Chapter 9. Visions and Challenges – Priorities for Professionals

Foresight is Becoming Data-Rich

The rise of big data is another easy way to grasp the new nature of foresight practice. Accelerating digitization creates vast new data pools, just waiting to be better displayed to indicate current conditions, and analyzed for trends and hidden relationships. Books like Visualize This (2011) and Data Points (2013) help with visualization, and Naked Statistics (2014) helps with statistical thinking, as well as the resources we listed under statistical consulting earlier.

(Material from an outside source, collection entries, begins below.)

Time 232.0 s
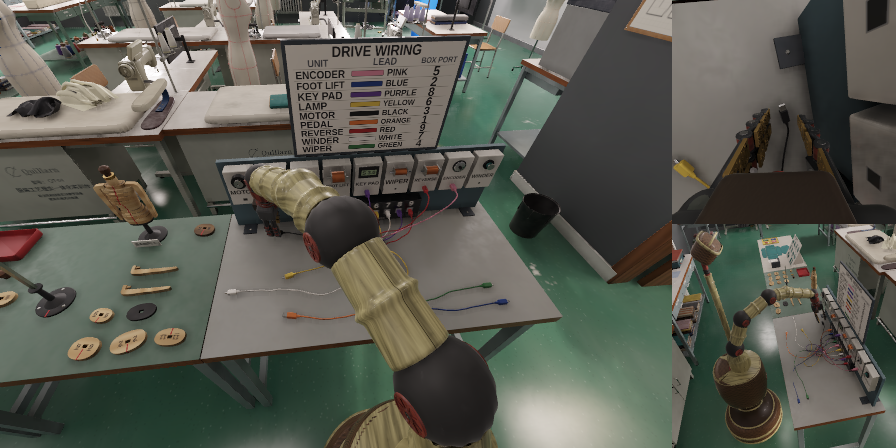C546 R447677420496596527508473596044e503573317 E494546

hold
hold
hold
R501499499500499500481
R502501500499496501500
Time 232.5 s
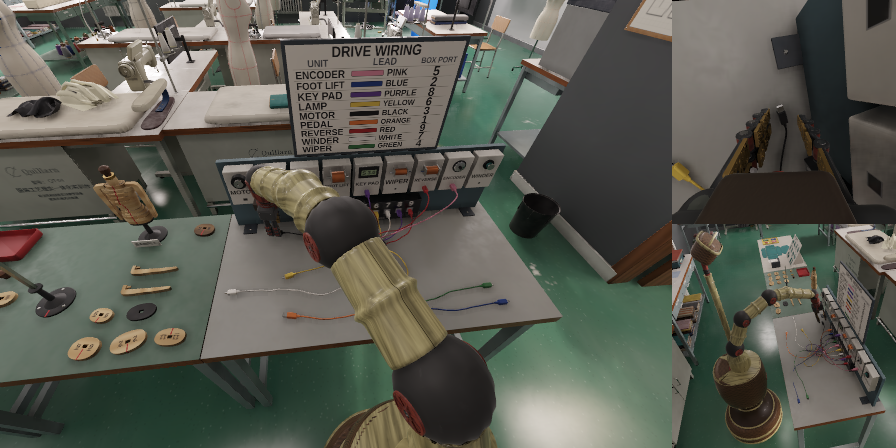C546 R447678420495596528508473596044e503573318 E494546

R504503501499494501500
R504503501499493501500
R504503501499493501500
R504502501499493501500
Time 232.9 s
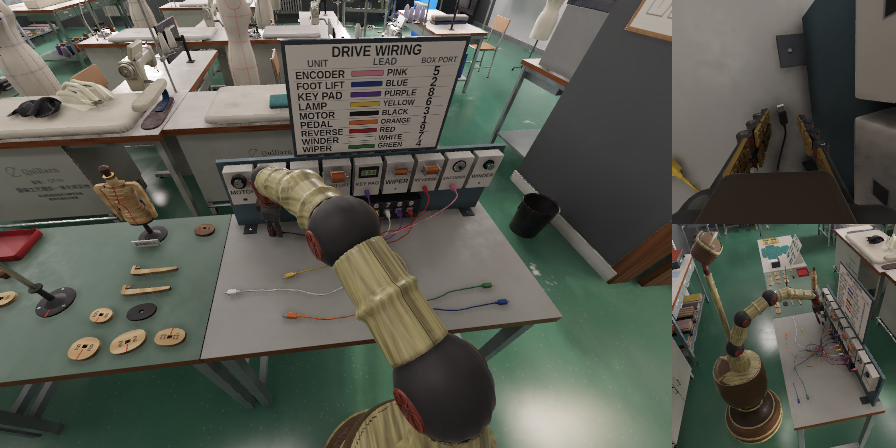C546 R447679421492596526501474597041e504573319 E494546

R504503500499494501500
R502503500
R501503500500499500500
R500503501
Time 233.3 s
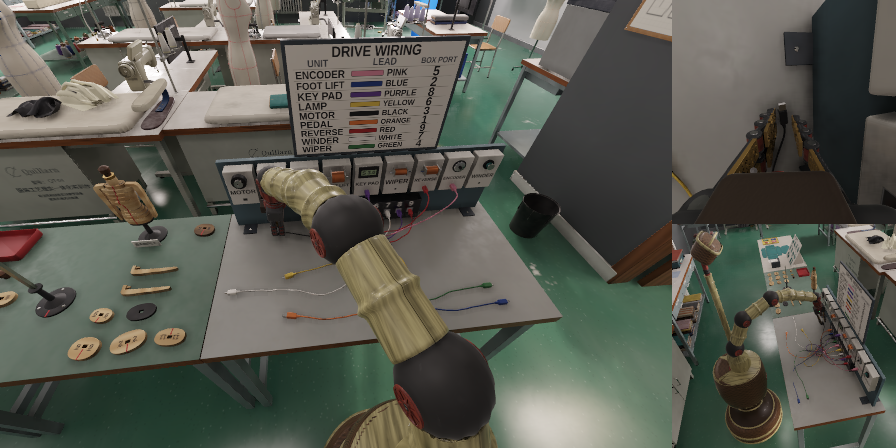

When data in any field becomes fully representative of the system being studied, such that marginal new data falls into predictable types, at that point classification systems, maps, and models begin to stabilize. GIS, CRM, SFA, ERP and other business automation domains covered in Chapter 2 were among the pioneering data frontiers of the twentieth century. These domains remain innovative, yet today, smartphones, wearables, internet of things (machine to machine interaction), home automation, quantified self/fitness/health, sentiment analysis, social networks, conversational interfaces, and algorithmic trading are just a few of our new data frontiers.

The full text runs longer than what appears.